The historic metadata, i.e. the earlier naming and coding of the variable do not have to match, they are added to all “inherited vectors”.
var1 <- labelled::labelled_spss(
x = c(1,0,1,1,0,8,9),
labels = c("TRUST" = 1,
"NOT TRUST" = 0,
"DON'T KNOW" = 8,
"INAP. HERE" = 9),
na_values = c(8,9))
var2 <- labelled::labelled_spss(
x = c(2,2,8,9,1,1 ),
labels = c("Tend to trust" = 1,
"Tend not to trust" = 2,
"DK" = 8,
"Inap" = 9),
na_values = c(8,9)
)
h1 <- harmonize_values (
x = var1,
harmonize_label = "Do you trust the European Union?",
harmonize_labels = list (
from = c("^tend\\sto|^trust", "^tend\\snot|not\\strust", "^dk|^don", "^inap"),
to = c("trust", "not_trust", "do_not_know", "inap"),
numeric_values = c(1,0,99997, 99999)),
na_values = c("do_not_know" = 99997,
"inap" = 99999),
id = "survey1"
)
h2 <- harmonize_values (
x = var2,
harmonize_label = "Do you trust the European Union?",
harmonize_labels = list (
from = c("^tend\\sto|^trust", "^tend\\snot|not\\strust", "^dk|^don", "^inap"),
to = c("trust", "not_trust", "do_not_know", "inap"),
numeric_values = c(1,0,99997, 99999)),
na_values = c("do_not_know" = 99997,
"inap" = 99999),
id = "survey2"
)
For a single vector, you can use the concatenate()
function, which, under the hood, calls the vctrs::vec_c
method with some additional validation.
vctrs::vec_c(h1,h2)
#> [1] 1 0 1 1 0 99997 99999 0 0 99997 99999 1
#> [13] 1
#> attr(,"labels")
#> not_trust trust do_not_know inap
#> 0 1 99997 99999
#> attr(,"label")
#> [1] "Do you trust the European Union?"
#> attr(,"na_values")
#> [1] 99997 99999
#> attr(,"multi-wave_name")
#> [1] "var1, var2"
#> attr(,"multi-wave_values")
#> named numeric(0)
#> attr(,"multi-wave_label")
#> [1] "Do you trust the European Union?"

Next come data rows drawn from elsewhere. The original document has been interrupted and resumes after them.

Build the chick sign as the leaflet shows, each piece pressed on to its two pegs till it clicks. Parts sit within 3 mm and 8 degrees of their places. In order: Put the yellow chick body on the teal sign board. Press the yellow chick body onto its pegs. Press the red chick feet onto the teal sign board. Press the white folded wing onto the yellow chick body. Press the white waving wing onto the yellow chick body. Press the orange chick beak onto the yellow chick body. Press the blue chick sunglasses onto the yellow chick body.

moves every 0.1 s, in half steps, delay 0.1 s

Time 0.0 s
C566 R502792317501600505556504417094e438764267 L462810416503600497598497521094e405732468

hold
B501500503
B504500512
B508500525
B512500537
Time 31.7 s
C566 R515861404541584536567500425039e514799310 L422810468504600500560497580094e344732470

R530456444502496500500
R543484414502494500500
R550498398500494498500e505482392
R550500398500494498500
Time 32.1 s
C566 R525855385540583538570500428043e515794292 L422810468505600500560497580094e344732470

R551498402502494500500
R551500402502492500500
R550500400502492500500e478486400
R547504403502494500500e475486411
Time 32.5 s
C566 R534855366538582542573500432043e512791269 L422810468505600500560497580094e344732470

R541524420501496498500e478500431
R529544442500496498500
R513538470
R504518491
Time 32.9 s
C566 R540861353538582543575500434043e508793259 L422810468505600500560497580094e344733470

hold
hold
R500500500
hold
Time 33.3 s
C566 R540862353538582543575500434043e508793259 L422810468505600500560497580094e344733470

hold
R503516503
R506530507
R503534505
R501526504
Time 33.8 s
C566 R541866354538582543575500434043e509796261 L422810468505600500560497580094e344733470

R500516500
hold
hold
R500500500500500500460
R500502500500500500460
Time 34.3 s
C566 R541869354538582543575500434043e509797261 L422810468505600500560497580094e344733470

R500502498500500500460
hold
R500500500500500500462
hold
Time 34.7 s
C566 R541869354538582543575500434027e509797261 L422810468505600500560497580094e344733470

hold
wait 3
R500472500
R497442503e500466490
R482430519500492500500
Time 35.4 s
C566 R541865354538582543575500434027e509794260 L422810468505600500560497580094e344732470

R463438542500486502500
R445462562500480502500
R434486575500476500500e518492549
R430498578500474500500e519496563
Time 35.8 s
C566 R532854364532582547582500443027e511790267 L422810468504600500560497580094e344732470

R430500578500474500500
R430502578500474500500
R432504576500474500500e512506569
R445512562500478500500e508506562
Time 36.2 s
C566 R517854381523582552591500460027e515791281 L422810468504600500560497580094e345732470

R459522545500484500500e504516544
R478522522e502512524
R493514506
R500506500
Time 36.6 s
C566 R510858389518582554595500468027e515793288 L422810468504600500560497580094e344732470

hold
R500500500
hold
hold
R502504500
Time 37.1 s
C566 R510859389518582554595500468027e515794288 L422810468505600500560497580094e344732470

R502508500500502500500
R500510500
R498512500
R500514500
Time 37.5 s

#> attr(,"multi-wave_labels")
#> not_trust trust do_not_know inap
#> 0 1 99997 99999
#> attr(,"multi-wave_na_values")
#> [1] 99997 99999
#> attr(,"id")
#> [1] "multi-wave"
#> attr(,"survey1_name")
#> [1] "var1"
#> attr(,"survey1_values")
#> 0 1 8 9
#> 0 1 99997 99999
#> attr(,"survey1_label")
#> [1] "Do you trust the European Union?"
#> attr(,"survey1_labels")
#> TRUST NOT TRUST DON'T KNOW INAP. HERE
#> 1 0 8 9
#> attr(,"survey1_na_values")
#> [1] 8 9
#> attr(,"survey2_name")
#> [1] "var2"
#> attr(,"survey2_values")
#> 2 1 8 9
#> 0 1 99997 99999
#> attr(,"survey2_label")
#> [1] "Do you trust the European Union?"
#> attr(,"survey2_labels")
#> Tend to trust Tend not to trust DK Inap
#> 1 2 8 9
#> attr(,"survey2_na_values")
#> [1] 8 9
#> attr(,"class")
#> [1] "retroharmonize_labelled_spss_survey" "haven_labelled_spss"
#> [3] "haven_labelled"
As soon as you have only compatible variables with matching names in
two data frames, you can bind them together in a way that their history
is preserved. You can do this with vctrs::vec_rbind
or
dplyr::bind_rows()
. The generic rbind()
will
lose the labelling information.
a <- tibble::tibble ( rowid = paste0("survey1", 1:length(h1)),
hvar = h1,
w = runif(n = length(h1), 0,1))
b <- tibble::tibble ( rowid = paste0("survey2", 1:length(h2)),
hvar = h2,
w = runif(n = length(h2), 0,1))
c <- dplyr::bind_rows(a, b)
summary(c)
#> Do you trust the European Union?
#> Numeric values without coding:
#> Min. 1st Qu. Median Mean 3rd Qu. Max.
#> 0 0 1 30769 99997 99999
#> Numeric representation:
#> Min. 1st Qu. Median Mean 3rd Qu. Max. NA's
#> 0.0000 0.0000 1.0000 0.5556 1.0000 1.0000 4
#> Factor representation:
#> rowid hvar w
#> Length:13 not_trust :4 Min. :0.09785
#> Class :character trust :5 1st Qu.:0.21837
#> Mode :character do_not_know:2 Median :0.43933
#> inap :2 Mean :0.40657
#> 3rd Qu.:0.54071
#> Max. :0.78784
print(c)
#> # A tibble: 13 × 3
#> rowid hvar w
#> <chr> <retroh_dbl> <dbl>
#> 1 survey11 1 [trust] 0.265
#> 2 survey12 0 [not_trust] 0.439
#> 3 survey13 1 [trust] 0.458
#> 4 survey14 1 [trust] 0.541
#> 5 survey15 0 [not_trust] 0.666
#> 6 survey16 99997 (NA) [do_not_know] 0.113
#> 7 survey17 99999 (NA) [inap] 0.218
#> 8 survey21 0 [not_trust] 0.788
#> 9 survey22 0 [not_trust] 0.0979
#> 10 survey23 99997 (NA) [do_not_know] 0.710
#> 11 survey24 99999 (NA) [inap] 0.218
#> 12 survey25 1 [trust] 0.268
#> 13 survey26 1 [trust] 0.505
While dplyr’s join functions may result in correct values, the metadata get lost. A new join method will be developed.